I have no background in reading these specs and precisely interpreting their language, so maybe a few points of clarification:

Does an "integral constant expression" specifically forbid things like long long which to me is an integral type, just a larger sized one?
Does what they're saying specifically forbid a type that is tagged unsigned like size_t?

If all I am seeing here is true, an array index values are meant to be signed int types, why? This seems counter-intuitive to me. The specs even state that the expression "shall be greater than zero" so we're wasting a bit if it is signed. Sure, we still might want to compare the index with 0 in some way and this is dangerous with unsigned types, but there should be cheaper ways to solve that problem that only waste a single value, not an entire bit.

Also, with registers ever widening, a more future-proof solution would be to allow larger types for the index (like long long) rather than sticking with int which is a problematic type historically anyways (changing its size when processors changed to 32 bits and then not when they went to 64 bits). I even see some people talking about size_t anecdotally like it was designed to be a more future-proof type for use with sizes (and not JUST the type returned in service of the sizeof operator). But of course, that might be apocryphal.

I just want to make sure my foundational programming understanding here is not flawed. When I see experts like the ISO C++ group doing something, or the engineers of Qt, I give them the benefit of the doubt that they have a good reason! For something like an array index, so fundamental to programming, I feel like I need to know what that reason is or I might be missing something important.

And while an academic and language-lawyer question like this might be fun, you might be better helped by asking about your specific problem first of all. — Some programmer dude
– Some programmer dude, Commented Jul 27, 2018 at 17:34
Could you share a minimal code sample that shows these errors? You shouldn't be getting any and you don't using g++: coliru.stacked-crooked.com/a/39b98bc1a5773cb1 — NathanOliver
– NathanOliver, Commented Jul 27, 2018 at 17:39
@JosephQuinsey Thank you for that link! A very helpful point of view there. — OllieBrown
– OllieBrown, Commented Jul 28, 2018 at 18:17

NathanOliver · Accepted Answer · 2018-07-27 17:51:02Z

Looking at [expr.sub]/1 we have

A postfix expression followed by an expression in square brackets is a postfix expression. One of the expressions shall be a glvalue of type “array of T” or a prvalue of type “pointer to T” and the other shall be a prvalue of unscoped enumeration or integral type. The result is of type “T”. The type “T” shall be a completely-defined object type.67 The expression E1[E2] is identical (by definition) to *((E1)+(E2)), except that in the case of an array operand, the result is an lvalue if that operand is an lvalue and an xvalue otherwise. The expression E1 is sequenced before the expression E2.

^{emphasis mine}

So, the index of the subscript operator need to be a unscoped enumeration or integral type.
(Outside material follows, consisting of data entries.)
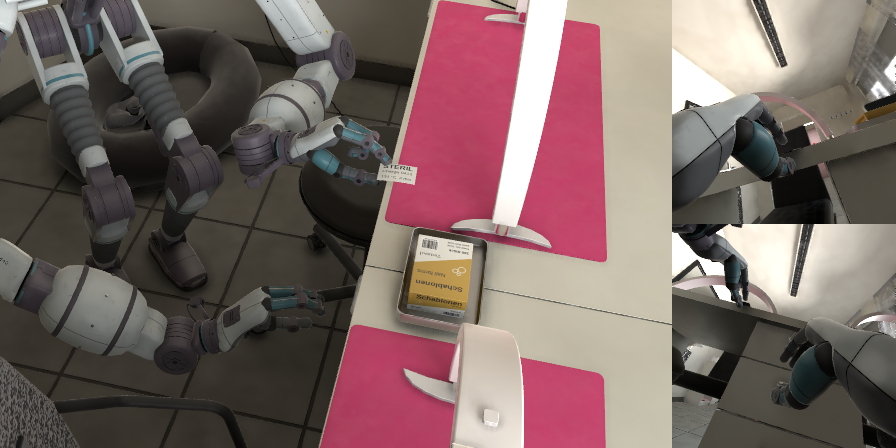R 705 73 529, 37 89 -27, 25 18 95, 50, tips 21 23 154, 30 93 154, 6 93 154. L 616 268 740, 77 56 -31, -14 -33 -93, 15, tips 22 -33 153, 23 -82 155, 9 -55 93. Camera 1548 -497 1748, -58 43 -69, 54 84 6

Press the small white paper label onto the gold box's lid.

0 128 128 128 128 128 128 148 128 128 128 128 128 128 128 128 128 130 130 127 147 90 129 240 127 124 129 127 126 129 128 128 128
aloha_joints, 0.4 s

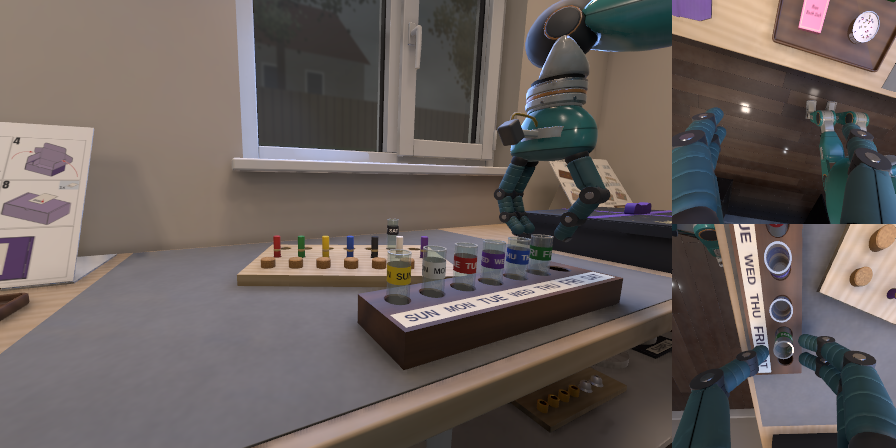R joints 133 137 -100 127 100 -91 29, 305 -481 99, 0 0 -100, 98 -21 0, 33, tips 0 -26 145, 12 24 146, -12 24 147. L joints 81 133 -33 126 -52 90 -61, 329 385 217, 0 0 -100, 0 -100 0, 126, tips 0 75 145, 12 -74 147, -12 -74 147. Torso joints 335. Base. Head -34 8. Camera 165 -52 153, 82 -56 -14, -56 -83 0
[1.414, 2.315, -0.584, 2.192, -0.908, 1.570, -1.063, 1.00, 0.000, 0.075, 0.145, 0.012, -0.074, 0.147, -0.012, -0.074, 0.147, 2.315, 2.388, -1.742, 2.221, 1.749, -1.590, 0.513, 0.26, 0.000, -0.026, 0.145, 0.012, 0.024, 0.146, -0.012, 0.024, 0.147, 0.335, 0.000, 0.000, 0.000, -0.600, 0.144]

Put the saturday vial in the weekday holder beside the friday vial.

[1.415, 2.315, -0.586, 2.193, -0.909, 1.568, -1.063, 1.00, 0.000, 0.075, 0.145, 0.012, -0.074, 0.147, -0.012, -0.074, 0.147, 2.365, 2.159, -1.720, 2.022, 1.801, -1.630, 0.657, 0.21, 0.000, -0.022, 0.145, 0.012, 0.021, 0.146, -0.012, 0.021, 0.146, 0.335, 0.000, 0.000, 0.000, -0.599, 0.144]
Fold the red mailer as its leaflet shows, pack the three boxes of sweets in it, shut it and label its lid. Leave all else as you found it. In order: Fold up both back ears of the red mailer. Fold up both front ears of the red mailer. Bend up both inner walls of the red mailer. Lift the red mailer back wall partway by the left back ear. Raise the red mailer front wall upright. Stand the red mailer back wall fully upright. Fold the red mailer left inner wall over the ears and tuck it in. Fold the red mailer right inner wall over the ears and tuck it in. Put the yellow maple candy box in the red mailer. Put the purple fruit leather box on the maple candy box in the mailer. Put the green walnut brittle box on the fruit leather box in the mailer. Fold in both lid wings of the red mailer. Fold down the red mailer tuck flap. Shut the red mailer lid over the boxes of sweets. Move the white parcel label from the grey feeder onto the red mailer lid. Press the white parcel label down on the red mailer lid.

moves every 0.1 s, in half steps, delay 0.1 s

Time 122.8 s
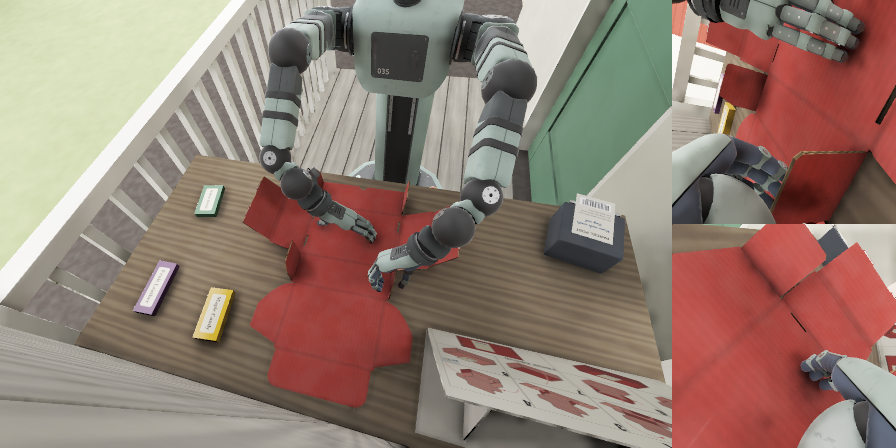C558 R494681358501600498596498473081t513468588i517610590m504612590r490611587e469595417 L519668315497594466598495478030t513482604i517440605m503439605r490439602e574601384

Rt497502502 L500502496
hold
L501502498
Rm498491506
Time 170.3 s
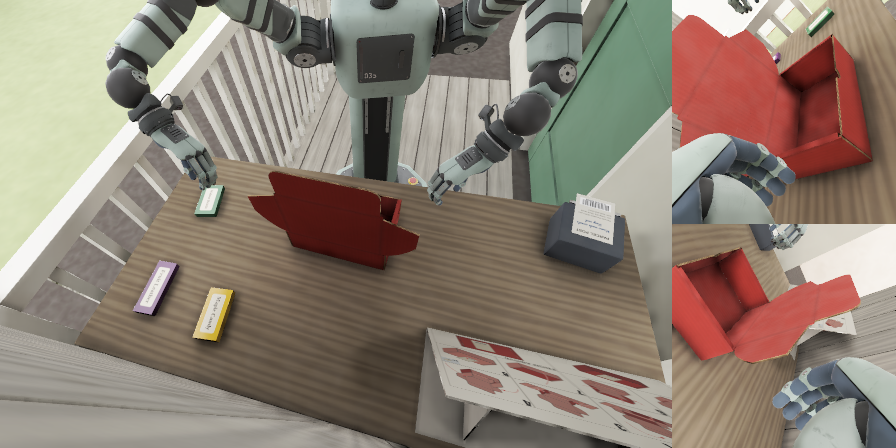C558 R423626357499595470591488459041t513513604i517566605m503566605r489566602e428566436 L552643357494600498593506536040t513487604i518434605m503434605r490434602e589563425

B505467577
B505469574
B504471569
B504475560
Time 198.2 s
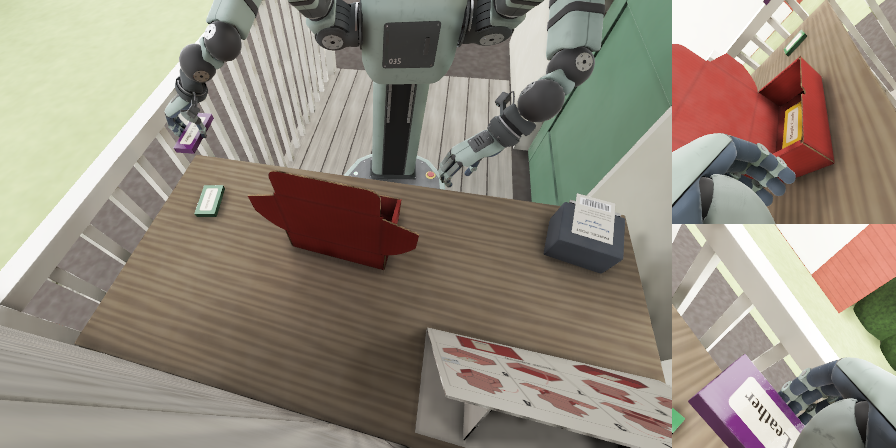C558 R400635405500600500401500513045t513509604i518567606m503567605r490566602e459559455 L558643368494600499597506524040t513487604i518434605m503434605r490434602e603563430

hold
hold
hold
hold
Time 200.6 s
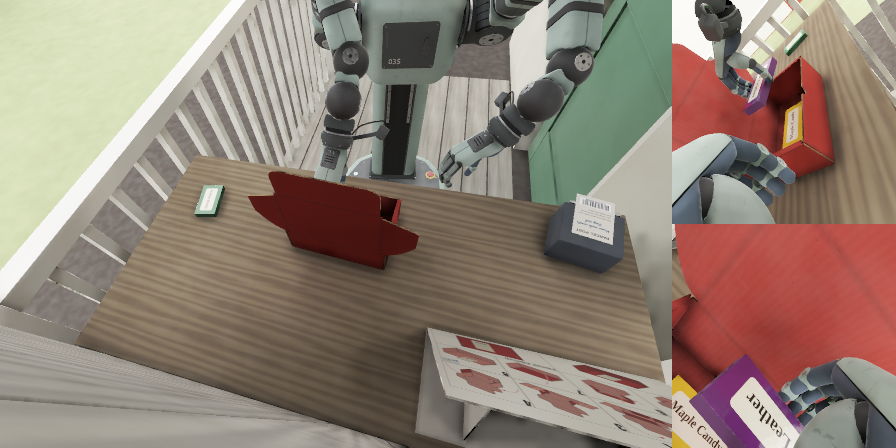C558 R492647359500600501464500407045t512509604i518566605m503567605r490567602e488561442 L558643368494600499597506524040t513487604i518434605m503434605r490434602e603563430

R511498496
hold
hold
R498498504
Looking in [basic.fundamental] we see that standard integer types are signed char, short int, int, long int, and long long int, and their unsigned counterparts.

So any of the standard integer types will work and any other integer type, like size_t, will be valid types to use as an array index. The supplied value to the subscript operator can even have a negative value, so long as that value would access a valid element.

Cory Kramer · Accepted Answer · 2018-07-27 17:33:42Z

1

I would argue that the standard library API prefers that indexes be unsigned type. If you look at the documentation for std::size_t it notes

When indexing C++ containers, such as std::string, std::vector, etc, the appropriate type is the member typedef size_type provided by such containers. It is usually defined as a synonym for std::size_t.

This is reinforced when looking at signatures for functions such as std::vector::at

reference       at( size_type pos );
const_reference at( size_type pos ) const;

answered Jul 27, 2018 at 17:33

Cory Kramer

119k19 gold badges176 silver badges233 bronze badges

3 Comments

Rakete1111 Over a year ago

std::span::size returns a signed type :(

Richard Critten Over a year ago

IIRC it's been acknowledged (by some on the standards committee) as a mistake to have size types unsigned due to the many potential pitfalls when mixing signed and unsigned types. Looking for the reference for this ...

Richard Critten Over a year ago

IIRC follow up: github.com/ericniebler/stl2/issues/182 not the link is was trying to remember but does contain some informed argument.

R Sahu · Accepted Answer · 2018-07-27 17:53:08Z

I think you are confusing two types:

The first type is the type of object/value that can be use to define the size of an array. Unfortunately, the question that you link to uses index where they should have used array size. This must be an expression that must be evaluated at compile time and its value must be greater than zero.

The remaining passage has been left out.